By default Chipify looks for plugins in:

~/.chipify/plugins/

Override this by setting the environment variable CHIPIFY_PLUGINS to any directory path:

export CHIPIFY_PLUGINS=/path/to/my/plugins
chipify gui

Create the directory if it does not exist:

mkdir -p ~/.chipify/plugins

Every .py file in that directory is imported when the first plugin is requested. Each file may define multiple plugin classes. Subdirectories are not scanned.


PlotPlugin

PlotPlugin adds a custom entry to the plot-mode dropdown in the GUI.

Three plot modes ship as built-in PlotPlugins: "QQ Plot (Normality)", "ECDF + Spec Limits", and "Yield vs Spec Curve" (see chipify/plot_plugins/). They register through this same interface — a user plugin whose name matches a built-in overrides the built-in.

Class attributes

Attribute Type Required Description
name str Yes Label shown in the mode selector. Must be unique across all loaded plugins. A user plugin whose name matches a built-in mode overrides the built-in.
api_version str No Plugin API version. Default "1".

Method

def draw(self, fig, ax, valid_df, stim) -> None:
Parameter Type Description
fig matplotlib.figure.Figure Blank figure. Use when you need figure-level operations (colorbars, fig.clf()).
ax matplotlib.axes.Axes The axes to draw onto.
valid_df pd.DataFrame Simulation results filtered to successful runs only (sim_error == 'None').
stim chipify.util.Stimuli Parsed YAML test specification (see Data reference).

The method must not return a value. Any exception raised inside draw() is caught, logged, and displayed as red text on the plot — it will never crash the application.

Lifecycle

draw() is called each time the user switches to your plot mode or clicks Refresh. A fresh fig and ax are provided on every call; do not cache them.

Example

# ~/.chipify/plugins/my_plot.py
import numpy as np
from chipify.plugin_loader import PlotPlugin

class GainHistogram(PlotPlugin):
    name = "Gain Histogram"

    def draw(self, fig, ax, valid_df, stim):
        if "gain_db" not in valid_df.columns:
            ax.text(0.5, 0.5, "Column 'gain_db' not found",
                    ha="center", va="center", transform=ax.transAxes)
            return
        ax.hist(valid_df["gain_db"].dropna(), bins=30, color="#3484F0", edgecolor="white")
        ax.set_xlabel("Gain (dB)")
        ax.set_ylabel("Count")
        ax.set_title("Gain Distribution")

ReportPlugin

ReportPlugin appends a custom section to Markdown and/or PDF reports generated by Chipify.

Class attributes

Attribute Type Required Description
name str Yes Section identifier. Also used as the Markdown heading if you do not include one yourself.
api_version str No Plugin API version. Default "1".

Methods

render_md

def render_md(self, valid_df, stim) -> str:
Parameter Type Description
valid_df pd.DataFrame Successful simulation rows only.
stim chipify.util.Stimuli Parsed YAML test specification.

Return a Markdown string. It is appended verbatim after the standard report body. Raise an exception to skip this section — the error is logged and the rest of the report continues normally.

render_pdf (optional)

def render_pdf(self, pdf, valid_df, stim) -> None:
Parameter Type Description
pdf matplotlib.backends.backend_pdf.PdfPages Open PDF file. Call pdf.savefig(fig) to append pages.
valid_df pd.DataFrame Successful simulation rows only.
stim chipify.util.Stimuli Parsed YAML test specification.
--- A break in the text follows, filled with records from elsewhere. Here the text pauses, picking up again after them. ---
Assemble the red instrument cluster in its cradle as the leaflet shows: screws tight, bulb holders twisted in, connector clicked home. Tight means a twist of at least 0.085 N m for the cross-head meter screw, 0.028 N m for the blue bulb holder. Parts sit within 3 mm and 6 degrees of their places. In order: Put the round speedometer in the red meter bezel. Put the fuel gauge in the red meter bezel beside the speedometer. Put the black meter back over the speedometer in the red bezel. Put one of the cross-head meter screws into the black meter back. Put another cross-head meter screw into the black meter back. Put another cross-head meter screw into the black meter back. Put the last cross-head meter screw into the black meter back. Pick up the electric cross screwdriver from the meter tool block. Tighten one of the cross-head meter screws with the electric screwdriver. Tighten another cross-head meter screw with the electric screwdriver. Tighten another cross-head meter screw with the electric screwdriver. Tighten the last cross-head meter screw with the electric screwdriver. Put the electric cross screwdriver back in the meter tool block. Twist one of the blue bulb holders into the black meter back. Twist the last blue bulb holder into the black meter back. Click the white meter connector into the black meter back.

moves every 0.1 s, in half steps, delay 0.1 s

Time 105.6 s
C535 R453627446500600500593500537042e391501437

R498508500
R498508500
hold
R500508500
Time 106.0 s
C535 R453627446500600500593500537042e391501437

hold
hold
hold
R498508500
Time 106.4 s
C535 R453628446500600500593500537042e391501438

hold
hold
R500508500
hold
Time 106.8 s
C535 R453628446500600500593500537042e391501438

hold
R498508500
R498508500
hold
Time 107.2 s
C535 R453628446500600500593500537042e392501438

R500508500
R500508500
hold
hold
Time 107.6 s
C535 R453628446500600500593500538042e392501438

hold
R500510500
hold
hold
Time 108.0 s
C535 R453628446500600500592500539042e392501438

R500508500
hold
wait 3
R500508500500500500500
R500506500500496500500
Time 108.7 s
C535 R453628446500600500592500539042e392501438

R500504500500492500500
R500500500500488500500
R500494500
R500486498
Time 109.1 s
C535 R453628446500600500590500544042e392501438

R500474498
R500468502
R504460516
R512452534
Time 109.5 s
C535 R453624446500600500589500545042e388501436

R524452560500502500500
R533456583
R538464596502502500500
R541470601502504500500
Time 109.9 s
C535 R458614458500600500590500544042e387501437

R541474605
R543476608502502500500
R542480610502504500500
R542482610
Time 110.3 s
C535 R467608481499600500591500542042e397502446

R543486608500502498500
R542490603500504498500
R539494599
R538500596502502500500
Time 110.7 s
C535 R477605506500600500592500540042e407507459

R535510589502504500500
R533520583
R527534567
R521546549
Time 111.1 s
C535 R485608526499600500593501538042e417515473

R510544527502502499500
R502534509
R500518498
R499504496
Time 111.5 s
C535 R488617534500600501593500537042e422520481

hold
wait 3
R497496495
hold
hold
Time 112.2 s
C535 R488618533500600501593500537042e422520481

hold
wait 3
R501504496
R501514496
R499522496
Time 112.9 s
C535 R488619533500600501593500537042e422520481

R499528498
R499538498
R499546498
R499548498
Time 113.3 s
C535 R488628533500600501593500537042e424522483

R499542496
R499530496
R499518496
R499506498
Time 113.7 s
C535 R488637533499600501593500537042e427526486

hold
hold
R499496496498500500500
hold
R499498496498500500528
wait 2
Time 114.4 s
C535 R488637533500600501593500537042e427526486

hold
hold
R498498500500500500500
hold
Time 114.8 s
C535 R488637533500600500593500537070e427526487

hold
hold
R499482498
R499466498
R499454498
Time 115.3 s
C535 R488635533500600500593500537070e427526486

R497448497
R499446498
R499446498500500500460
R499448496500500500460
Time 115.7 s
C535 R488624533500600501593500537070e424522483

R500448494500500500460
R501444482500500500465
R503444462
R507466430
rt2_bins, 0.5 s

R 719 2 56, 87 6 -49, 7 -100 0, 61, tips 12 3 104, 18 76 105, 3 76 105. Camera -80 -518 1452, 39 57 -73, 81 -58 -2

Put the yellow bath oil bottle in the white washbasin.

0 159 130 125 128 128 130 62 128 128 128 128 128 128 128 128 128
If not overridden, no PDF page is added.

Example

# ~/.chipify/plugins/my_report.py
import pandas as pd
from chipify.plugin_loader import ReportPlugin

class YieldSummary(ReportPlugin):
    name = "Extended Yield Summary"

    def render_md(self, valid_df, stim) -> str:
        total = len(valid_df)
        if total == 0:
            return "## Extended Yield Summary\n\nNo valid runs.\n"
        pass_cols = [c for c in valid_df.columns if c.endswith("_overall_pass")]
        lines = ["## Extended Yield Summary\n"]
        for col in pass_cols:
            tb = col.replace("_overall_pass", "")
            pct = valid_df[col].mean() * 100
            lines.append(f"- **{tb}**: {pct:.1f}% pass")
        return "\n".join(lines) + "\n"

    def render_pdf(self, pdf, valid_df, stim) -> None:
        import matplotlib.pyplot as plt
        fig, ax = plt.subplots()
        pass_cols = [c for c in valid_df.columns if c.endswith("_overall_pass")]
        yields = [valid_df[c].mean() * 100 for c in pass_cols]
        labels = [c.replace("_overall_pass", "") for c in pass_cols]
        ax.bar(labels, yields)
        ax.set_ylabel("Yield (%)")
        ax.set_title("Per-Testbench Yield")
        pdf.savefig(fig)
        plt.close(fig)

ExpressionPlugin

ExpressionPlugin injects a named derived column into the simulation results, equivalent to entries in custom_equations in settings.json but distributable as code.

Class attributes

Attribute Type Required Description
name str Yes Output column name added to the result DataFrame.
expression str Yes Expression string evaluated via SafeEvaluator.
api_version str No Plugin API version. Default "1".

Expression evaluation

Expressions are evaluated row-by-row against the result DataFrame using the same sandboxed SafeEvaluator that backs custom_equations. The evaluation context includes:

Expressions must not call import, open, exec, eval, or access dunder attributes. The sandbox blocks all of these.

Lifecycle

Expression plugins are applied automatically at the end of apply_scalar_equations(), after all explicitly configured custom_equations. If a plugin column already exists in the DataFrame, it is overwritten.

Example

# ~/.chipify/plugins/rf_metrics.py
from chipify.plugin_loader import ExpressionPlugin

class SNR(ExpressionPlugin):
    name = "snr_db"
    expression = "20 * log10(abs(signal / noise))"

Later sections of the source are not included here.